Black Knight says it has seen a rise in early-stage delinquencies
First time homebuyers have been increasing their participation in the housing market and their share of new mortgage originations.
But this increase has also contributed to a rise in the number of mortgages that were delinquent within 6 months according to the Mortgage Monitor from Black Knight.
This trend has been noticed over the past 24 months with purchase loans the primary driver.
“About 1% of loans originated in Q1 2019 were delinquent six months after origination.
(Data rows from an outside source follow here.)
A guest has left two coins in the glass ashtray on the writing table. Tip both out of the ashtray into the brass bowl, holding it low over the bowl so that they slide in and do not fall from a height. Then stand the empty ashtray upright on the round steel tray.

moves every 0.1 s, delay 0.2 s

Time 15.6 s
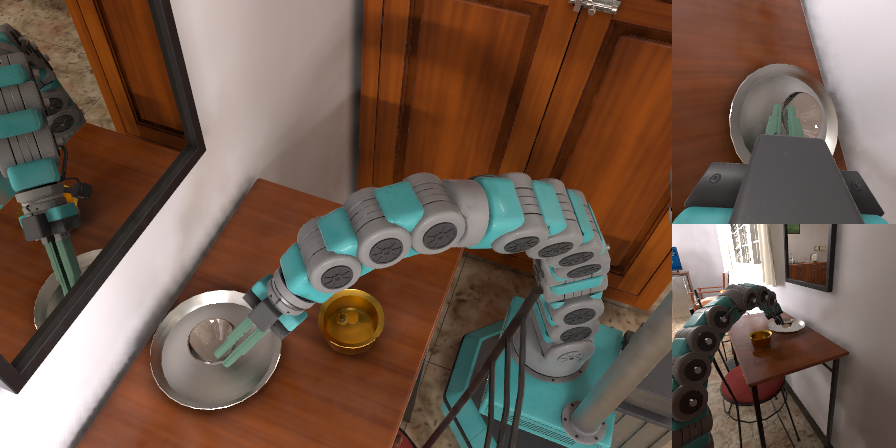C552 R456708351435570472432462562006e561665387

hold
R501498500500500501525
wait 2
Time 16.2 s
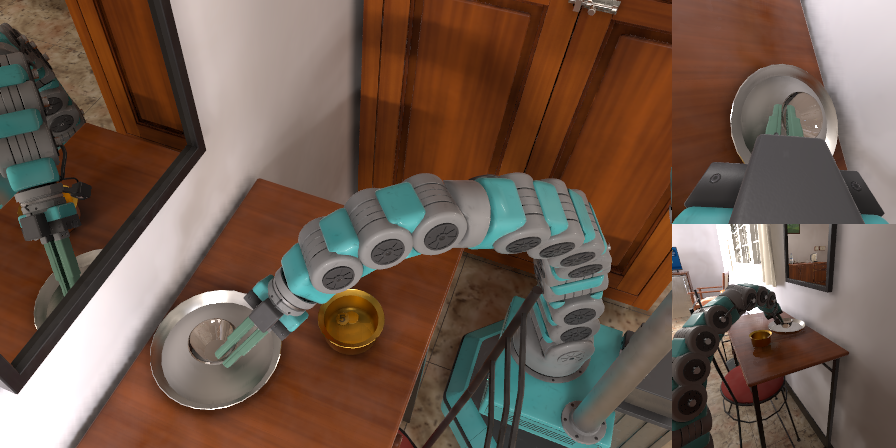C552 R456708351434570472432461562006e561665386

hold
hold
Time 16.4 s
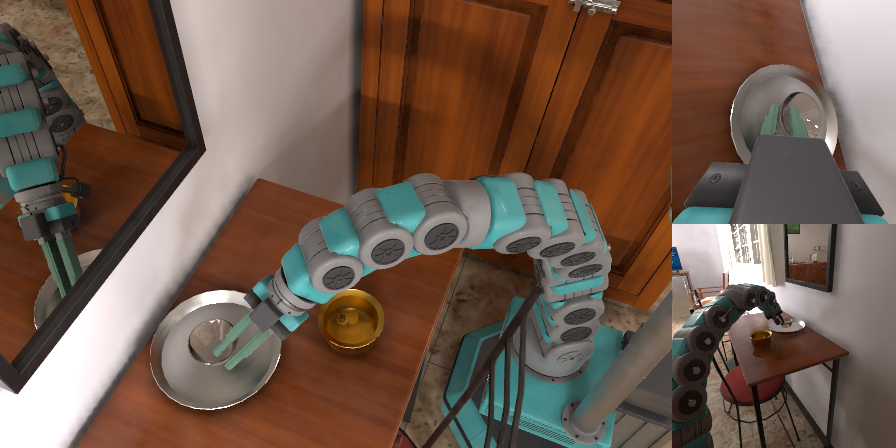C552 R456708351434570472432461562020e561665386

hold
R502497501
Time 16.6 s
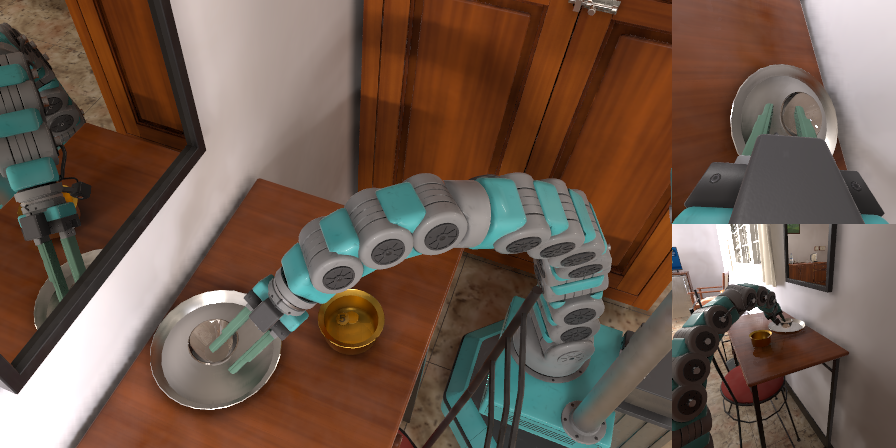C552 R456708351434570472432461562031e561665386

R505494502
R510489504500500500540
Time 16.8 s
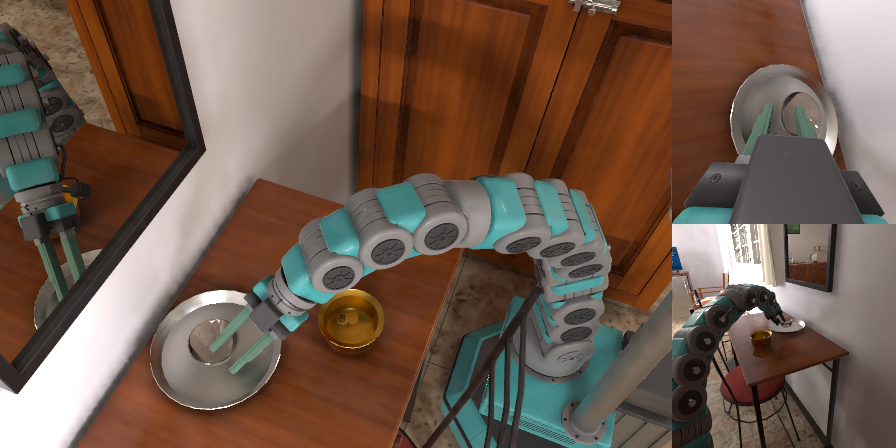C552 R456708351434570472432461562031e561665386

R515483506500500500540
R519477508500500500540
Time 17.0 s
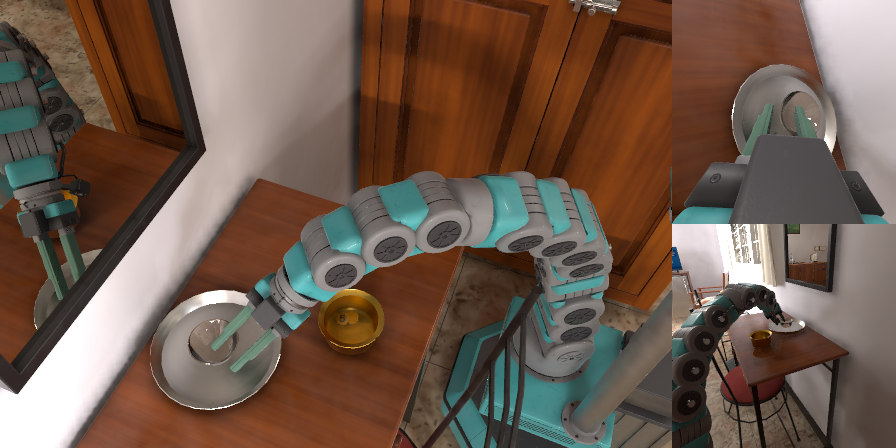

While that’s less than one-third of the 2000-2005 average of 2.95%, it represents a more than 60% increase over the last two years and is the highest it’s been since late 2010,” said Black Knight Data & Analytics President Ben Graboske. “Early-stage GSE delinquencies currently stand at 0.6%, up two tenths of a percentage point over the past 24 months, but still 40% below the market average and 60% below their own 2000-2005 average of 1.3%.”
Graboske added that although there has been some softening in GSE purchase loan performance, it hasn’t been to the extent seen among entry-level buyers.
“All in all, first-time homebuyer originations combined between the GSEs and GNMA increased by nearly 50% between 2014 and 2018. However, whereas first-time homebuyers represent just over 40% of GSE purchase loans, they make up 70% of the GNMA purchase market,” he said.
That concentration is contributing to a more significant increase in early-stage delinquencies among GNMA loans, which saw 3.3% of loans delinquent six months after origination, up 1.2 percentage points from two years ago.
“Though still roughly half the 2000-2005 pre-crisis average, it represents the sharpest increase we’ve seen in the market in recent years,” Graboske noted. “However, performance among repeat purchasers with GNMA-securitized loans has remained relatively steady overall, with the rise more pronounced among first-time homebuyers. Rising debt-to-income ratios due to tight affordability and declining first-time homebuyer credit scores stand out as likely drivers here.”
Refinance population dipped
Black Knight’s Mortgage Monitor also reveals that last week’s rise in the average 30-year mortgage to 3.78% (up 3 basis points week-over-week) according to Freddie, has cut the population of refinance candidates down to 6.8M.
That’s a 30% drop from September’s monthly average of 9.7M, and 42% below the all-time high of 11.7M (see at the start of September). However, the refi-able population is still nearly 60% larger than this time last year.